Бабы замолчали… Сухов сидел, прикрыв глаза, потом поднял голову, с болью спросил:
— А Катя?.. Где она?
Ему не ответили, все посмотрели на крупную пожилую женщину из соседнего дома, двоюродную сестру погибшего Матвея Степановича, Устинью Платоновну, как бы уступая ей право на дальнейшую речь. Она стояла пригорюнившись, подперев ладонью скулу, и когда увидела, что все на нее смотрят, чуть помедлила и вдруг тонким голосом как бы взвыла, запричитала нараспев, произнося фразы с тем же волжским оканьем, что и остальные:
— Феденька, родненький, солдатик ты мой!.. Не мне бы говорить и не тебе слушать про горюшко, како случилося с нашей Катенькой, с супругой-сударушкой твоей!..
Федору трудно было слушать ее причитания, но вскоре в разговор вступили остальные бабы, и постепенно он узнал до конца, что случилось с его Катей…
После смерти родителей Катя очень страдала, но горе не сломило ее — надо было обихаживать, растить младших сестренок и братишку. Однако смеющейся или хотя бы улыбающейся никто с тех пор ее не видел.
Тем временем на селе с приходом новой власти жизнь быстро менялась. Поначалу все больше горлопанили, митинговали, но скоро начались события покруче…
Появился в Покровском чрезвычайный паренек по фамилии Шалаев со своей командой и, объявив продразверстку, приступил к реквизиции хлебушка для голодающих в городе рабочих. Люди понимали, делились, но чрезвычайным паренькам было все мало, и вскоре они начали выметать хлеб подчистую, забирая даже и семенной…

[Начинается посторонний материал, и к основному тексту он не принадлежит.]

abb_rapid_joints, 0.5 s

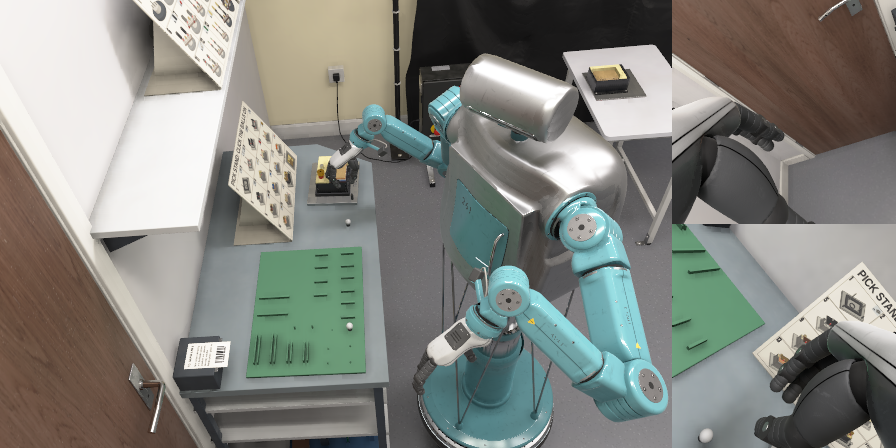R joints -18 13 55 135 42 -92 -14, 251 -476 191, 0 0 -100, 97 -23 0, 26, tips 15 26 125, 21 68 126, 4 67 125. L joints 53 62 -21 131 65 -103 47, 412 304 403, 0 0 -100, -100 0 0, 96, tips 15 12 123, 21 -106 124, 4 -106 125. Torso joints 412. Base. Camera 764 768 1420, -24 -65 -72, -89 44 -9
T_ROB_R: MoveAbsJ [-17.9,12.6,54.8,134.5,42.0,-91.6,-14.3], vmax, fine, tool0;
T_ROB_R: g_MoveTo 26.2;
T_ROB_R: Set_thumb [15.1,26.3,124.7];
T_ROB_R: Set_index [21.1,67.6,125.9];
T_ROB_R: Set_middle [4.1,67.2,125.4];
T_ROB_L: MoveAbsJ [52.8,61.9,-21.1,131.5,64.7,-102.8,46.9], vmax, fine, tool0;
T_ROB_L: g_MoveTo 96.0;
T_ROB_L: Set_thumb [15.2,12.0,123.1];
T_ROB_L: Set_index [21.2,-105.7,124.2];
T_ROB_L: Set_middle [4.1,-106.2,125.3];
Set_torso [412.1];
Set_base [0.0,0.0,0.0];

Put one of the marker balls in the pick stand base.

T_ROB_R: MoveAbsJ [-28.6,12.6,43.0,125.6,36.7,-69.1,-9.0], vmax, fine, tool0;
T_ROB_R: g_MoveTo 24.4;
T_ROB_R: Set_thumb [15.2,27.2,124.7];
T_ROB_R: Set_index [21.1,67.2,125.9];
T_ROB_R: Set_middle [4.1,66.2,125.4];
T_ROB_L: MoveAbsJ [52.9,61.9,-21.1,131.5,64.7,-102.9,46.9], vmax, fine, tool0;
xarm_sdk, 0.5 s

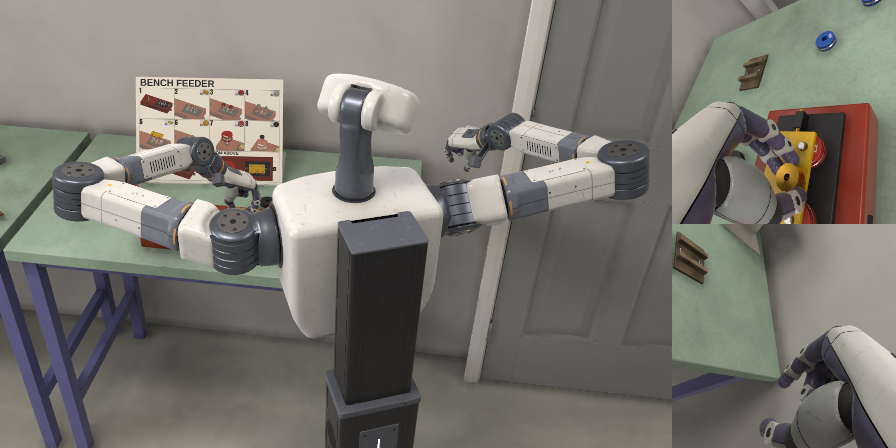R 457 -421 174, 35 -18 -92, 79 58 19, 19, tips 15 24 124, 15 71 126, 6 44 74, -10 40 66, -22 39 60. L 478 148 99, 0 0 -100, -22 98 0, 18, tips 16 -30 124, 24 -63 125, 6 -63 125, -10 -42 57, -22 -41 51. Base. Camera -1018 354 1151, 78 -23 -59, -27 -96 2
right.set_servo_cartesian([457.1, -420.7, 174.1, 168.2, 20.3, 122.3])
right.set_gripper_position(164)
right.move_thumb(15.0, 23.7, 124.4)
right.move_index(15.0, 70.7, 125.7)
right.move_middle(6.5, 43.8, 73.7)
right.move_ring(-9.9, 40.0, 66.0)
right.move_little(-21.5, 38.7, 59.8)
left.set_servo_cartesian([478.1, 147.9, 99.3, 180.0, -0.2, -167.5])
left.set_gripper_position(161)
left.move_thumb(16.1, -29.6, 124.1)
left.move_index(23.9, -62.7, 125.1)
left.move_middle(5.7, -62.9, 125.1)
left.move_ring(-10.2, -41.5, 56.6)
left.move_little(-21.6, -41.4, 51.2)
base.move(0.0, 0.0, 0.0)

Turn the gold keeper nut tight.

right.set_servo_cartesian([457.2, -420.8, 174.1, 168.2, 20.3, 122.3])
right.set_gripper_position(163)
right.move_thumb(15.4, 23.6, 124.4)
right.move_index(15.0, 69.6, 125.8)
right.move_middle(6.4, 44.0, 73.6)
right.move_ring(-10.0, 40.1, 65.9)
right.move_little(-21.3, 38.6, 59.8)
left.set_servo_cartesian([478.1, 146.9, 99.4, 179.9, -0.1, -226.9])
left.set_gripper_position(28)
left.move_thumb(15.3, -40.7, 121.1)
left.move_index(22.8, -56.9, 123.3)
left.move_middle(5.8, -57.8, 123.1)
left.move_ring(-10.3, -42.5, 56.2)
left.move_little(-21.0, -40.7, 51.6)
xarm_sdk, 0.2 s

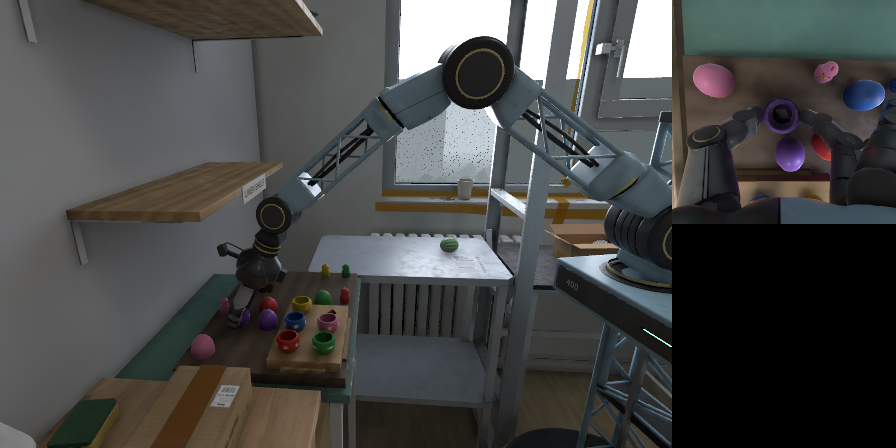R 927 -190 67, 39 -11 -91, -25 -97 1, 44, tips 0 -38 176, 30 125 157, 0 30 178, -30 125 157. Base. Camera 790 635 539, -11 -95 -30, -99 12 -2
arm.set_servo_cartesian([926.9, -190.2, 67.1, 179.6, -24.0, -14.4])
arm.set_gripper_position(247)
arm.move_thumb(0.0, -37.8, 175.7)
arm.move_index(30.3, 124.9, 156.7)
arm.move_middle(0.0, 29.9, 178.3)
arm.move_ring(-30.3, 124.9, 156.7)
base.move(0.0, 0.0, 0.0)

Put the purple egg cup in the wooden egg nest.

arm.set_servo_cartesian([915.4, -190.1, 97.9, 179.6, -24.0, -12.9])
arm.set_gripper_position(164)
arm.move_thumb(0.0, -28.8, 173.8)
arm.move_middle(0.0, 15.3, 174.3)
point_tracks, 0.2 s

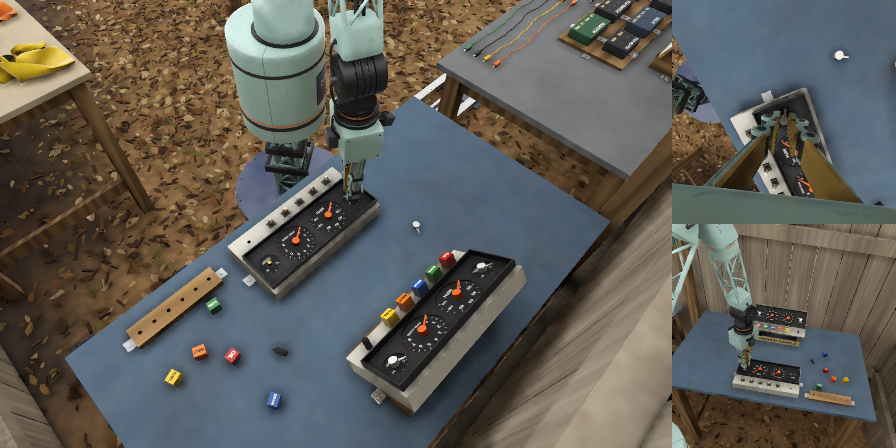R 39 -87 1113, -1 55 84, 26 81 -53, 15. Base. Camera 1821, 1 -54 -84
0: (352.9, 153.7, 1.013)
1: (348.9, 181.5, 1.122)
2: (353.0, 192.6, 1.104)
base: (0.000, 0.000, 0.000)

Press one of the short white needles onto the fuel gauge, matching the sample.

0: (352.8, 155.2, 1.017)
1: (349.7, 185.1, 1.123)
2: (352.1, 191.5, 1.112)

Мужички на селе, которых после германской войны еще не забрали на Гражданскую, всполошились, понимая что их семьям приходит каюк. Они явились к Шалаеву и задали ему резонный вопрос: мол, если он заберет семенное зерно, то что же будут жрать рабочие и сами большевики на будущий год?.. Шалаев тут же обозвал их малознакомым словом «контра» и сказал, что их нужно «поставить к стенке» и не их дело, что будет через год.
Крестьяне подобными ответами, естественно не были удовлетворены, что в дальнейшем во многих селах и привело к большим волнениям, стычкам с чрезвычайными пареньками и расстрелам непокорных…

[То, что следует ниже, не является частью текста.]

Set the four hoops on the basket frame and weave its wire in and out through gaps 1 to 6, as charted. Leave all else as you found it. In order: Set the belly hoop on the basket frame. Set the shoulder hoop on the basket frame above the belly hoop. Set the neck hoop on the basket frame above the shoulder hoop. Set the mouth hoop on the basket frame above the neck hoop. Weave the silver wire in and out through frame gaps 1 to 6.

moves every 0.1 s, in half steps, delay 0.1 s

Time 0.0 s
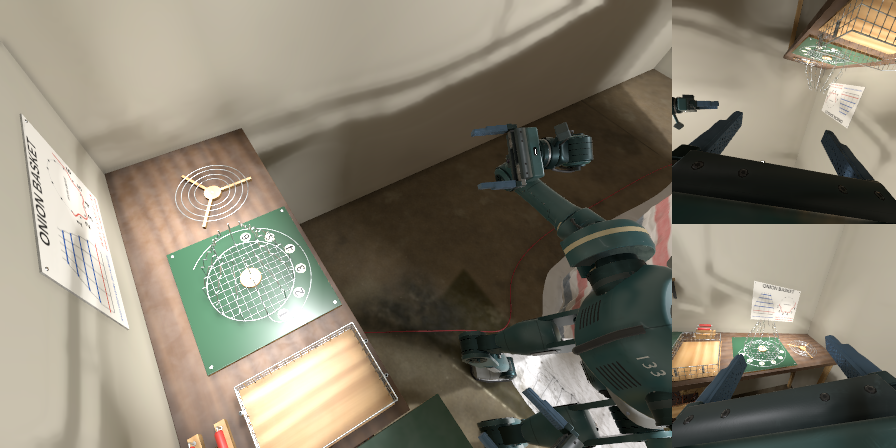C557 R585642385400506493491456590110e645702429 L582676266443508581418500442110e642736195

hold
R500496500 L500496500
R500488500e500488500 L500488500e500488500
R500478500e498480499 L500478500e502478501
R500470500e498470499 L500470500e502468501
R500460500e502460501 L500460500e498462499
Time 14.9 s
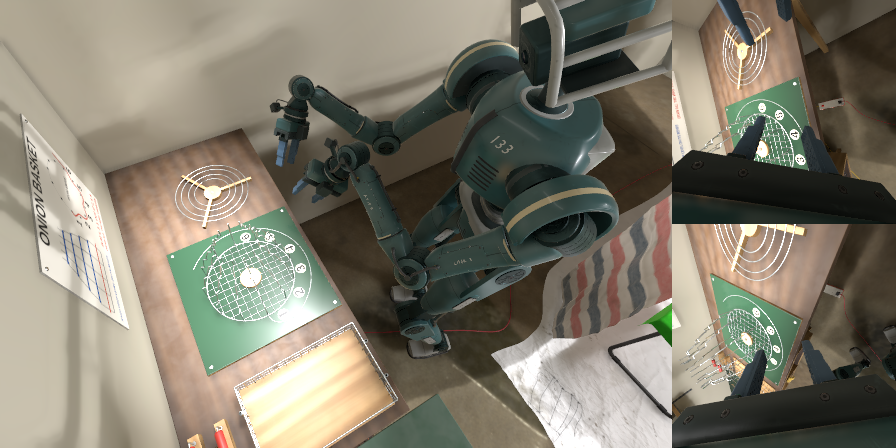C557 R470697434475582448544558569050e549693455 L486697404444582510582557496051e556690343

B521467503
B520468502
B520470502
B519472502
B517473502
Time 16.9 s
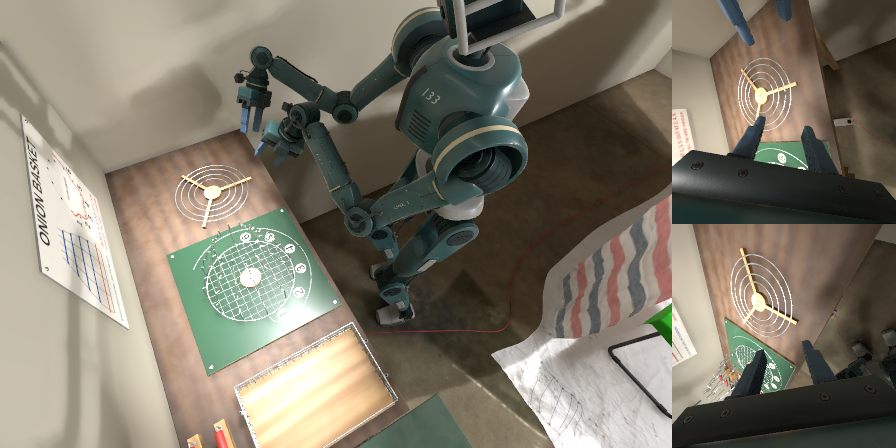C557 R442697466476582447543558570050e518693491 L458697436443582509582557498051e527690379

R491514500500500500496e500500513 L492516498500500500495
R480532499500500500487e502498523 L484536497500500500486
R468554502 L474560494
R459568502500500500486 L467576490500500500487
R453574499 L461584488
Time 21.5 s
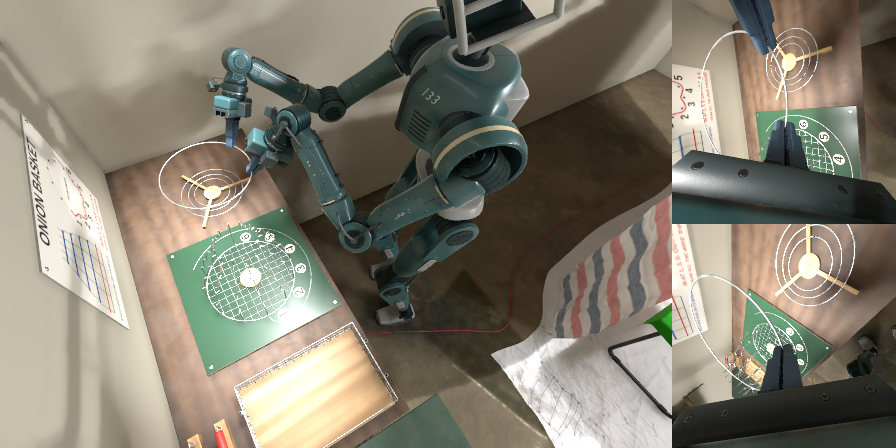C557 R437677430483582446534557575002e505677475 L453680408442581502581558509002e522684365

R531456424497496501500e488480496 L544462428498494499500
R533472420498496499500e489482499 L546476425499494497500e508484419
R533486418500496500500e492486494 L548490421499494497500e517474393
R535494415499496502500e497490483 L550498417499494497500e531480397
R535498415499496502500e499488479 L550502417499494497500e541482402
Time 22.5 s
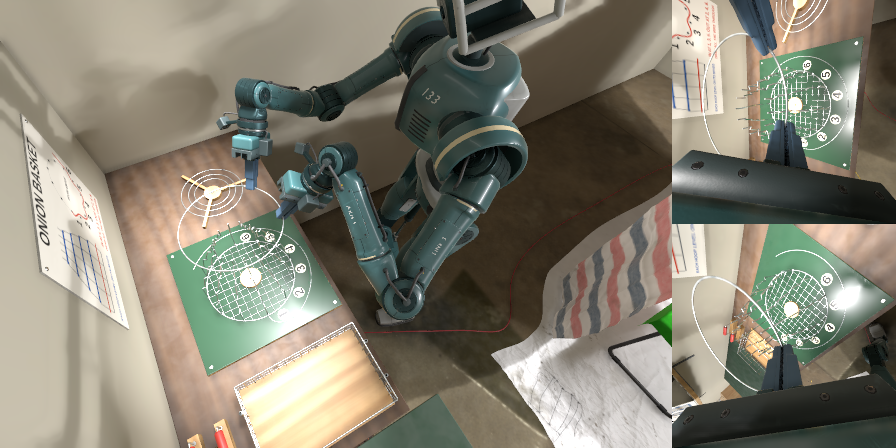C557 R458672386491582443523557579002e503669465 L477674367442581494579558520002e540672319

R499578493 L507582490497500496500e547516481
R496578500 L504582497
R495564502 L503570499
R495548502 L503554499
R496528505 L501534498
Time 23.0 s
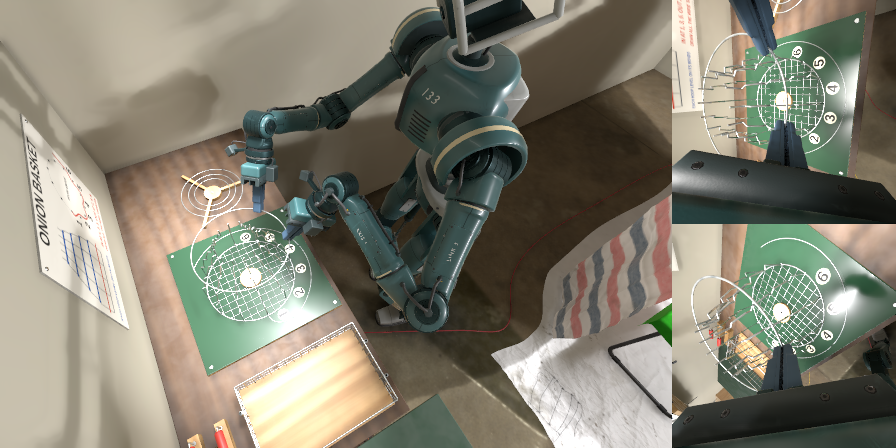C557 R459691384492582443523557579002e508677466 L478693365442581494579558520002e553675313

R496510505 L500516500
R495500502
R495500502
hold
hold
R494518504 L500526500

Надо сказать, что собою Шалаев был недурен: хотя и невысокого роста, но строен, черноволос и бел лицом — ходил по селу, лениво ворочая своими нагловатыми раскосыми глазами, хмельными от власти и тайного принятия первача. Носил потертую кожаную куртку, вылинявшие, синего сукна галифе с кожаной задницей, черную под горло косоворотку и фуражку с нашитой на нее матерчатой красной звездой. За полой он держал в кобуре «ливольверт» и при срочной надобности собрать людей палил из него в воздух три раза…
Молоденькие вдовы, шальные бабенки поглядывали на него, но Шалаев на женский пол не обращал никакого внимания — до тех пор только, пока не увидел Катю… (В этом месте рассказа Сухов снова достал из кармана кисет.) Катя ему так приглянулась, что он начал давать круги возле ее дома, но она на все его подходы не отвечала и вообще не смотрела в его сторону… Шалаев очень удивился, что женщина не оценила внимания к ней такого важного человека — не поняла своего счастья — и решил без церемоний объяснить несчастной солдатке, с кем она имеет дело… Подвыпив «для куражу», он как-то под вечерок заявился к ней домой. Прилипли к окнам соседки; пробегая мимо, приостановились бабы, с любопытством глядя, как Шалаев взбежал на крыльцо Катиного дома и шагнул за дверь… Постояв малость, бабы двинулись было восвояси, но тут дверь вдруг широко распахнулась, и Катя вывела Шалаева из избы, держа за шиворот, а затем так поддала своим крепким коленом ему под зад, что он, перелетев через все ступеньки крыльца, пропахал носом палисадник почти до самой калитки. Вскочив, он весь перекосился и выхватил свой «ливольверт», но, увидев ухмыляющихся баб, малость опомнился и быстро рванул с Катиного двора, затаив в душе неуемную злобу…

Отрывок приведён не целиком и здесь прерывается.